20 octobre : au large de Rabat
Presque 24h qu'on a quitté notre ponton de Gibraltar. Le démarrage a été assez olé
olé. Plus le temps pour les tergiversations météorologiques (vent dans le nez ou
pas, houle entrante ou pas...) apparues dans la journée, en partant à 19h de la marina,
on s'est retrouvé dans la baie au coucher du soleil, et dans le détroit à la nuit.
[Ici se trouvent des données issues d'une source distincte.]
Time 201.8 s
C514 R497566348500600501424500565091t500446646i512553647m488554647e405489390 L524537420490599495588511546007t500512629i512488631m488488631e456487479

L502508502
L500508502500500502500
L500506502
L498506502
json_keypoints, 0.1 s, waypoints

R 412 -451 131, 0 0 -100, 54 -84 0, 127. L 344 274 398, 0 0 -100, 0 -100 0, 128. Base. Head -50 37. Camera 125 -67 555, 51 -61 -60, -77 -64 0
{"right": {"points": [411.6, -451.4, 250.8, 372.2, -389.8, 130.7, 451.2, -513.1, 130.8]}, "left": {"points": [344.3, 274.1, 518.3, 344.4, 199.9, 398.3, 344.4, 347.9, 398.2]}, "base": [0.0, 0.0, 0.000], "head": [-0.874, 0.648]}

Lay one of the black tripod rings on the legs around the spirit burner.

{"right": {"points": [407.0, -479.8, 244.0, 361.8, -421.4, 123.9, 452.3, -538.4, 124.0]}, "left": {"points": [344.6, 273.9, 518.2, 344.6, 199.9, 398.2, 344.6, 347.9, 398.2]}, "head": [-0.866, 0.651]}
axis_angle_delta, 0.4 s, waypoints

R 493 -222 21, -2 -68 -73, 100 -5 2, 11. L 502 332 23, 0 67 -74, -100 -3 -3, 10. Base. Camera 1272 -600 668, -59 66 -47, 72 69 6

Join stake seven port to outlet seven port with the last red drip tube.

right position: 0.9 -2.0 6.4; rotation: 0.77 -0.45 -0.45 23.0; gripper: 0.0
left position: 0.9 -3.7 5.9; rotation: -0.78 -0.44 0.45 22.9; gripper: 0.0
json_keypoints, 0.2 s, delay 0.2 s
On a quand même eu le temps d'apprécier le rocher, une jolie lumière, les cargos
mouillés au pied. Mais deux cargos sortants en même temps que nous nous ont vite
rappelés à l'ordre, ici on est les petits, ceux qui manœuvrent facilement, donc ceux
qui manœuvrent tout court. Heureusement pétole et moteur facilitent les choses, et
c'est scotchés au radar qu'on a appréhendé les 2 cargos, puis ceux du rail, et les
ferrys rapides qui font la liaison côte espagnole - côte marocaine, sur la même route
que nous avions choisi pour traverser le détroit au plus court. Quelques écarts de
route plus tard, nous voilà le long des côtes marocaines, à chercher le contre-courant
annoncé, tout en surveillant les pêcheurs qui s'éclairent à la frontale, ambiance
toujours. Jusqu'à 2h du matin, le temps de tourner le cap Espartel, où la houle atlantique
nous a bien secoués le temps qu'on se dégage. C'était un sacré début de nuit, qui
m'a tenu les yeux ouverts jusqu'à 3h, avant de passer le relais à Bruno dans des
eaux enfin libres et plus tranquilles.
Aujourd'hui c'était beaucoup plus tranquille, quelques cargos mais le plus gros du
flux est ailleurs, des orages par-ci par-là, du vent un peu de face mais porteur,
qui nous a permis de naviguer à la voile une bonne partie de la journée, des dauphins
joueurs, un arc en ciel magnifique, la longue houle
atlantique ! On y est, ça sent le début de tour du monde, enfin, même si on a du
mal à réaliser qu’on est vraiment repartis… Il ne manque plus que les degrés, mais
on a vérifié sur internet, c'est tout droit ! Et les Canaries se profilent, marquant
notre retour dans le grand bain des tourdumondistes !!!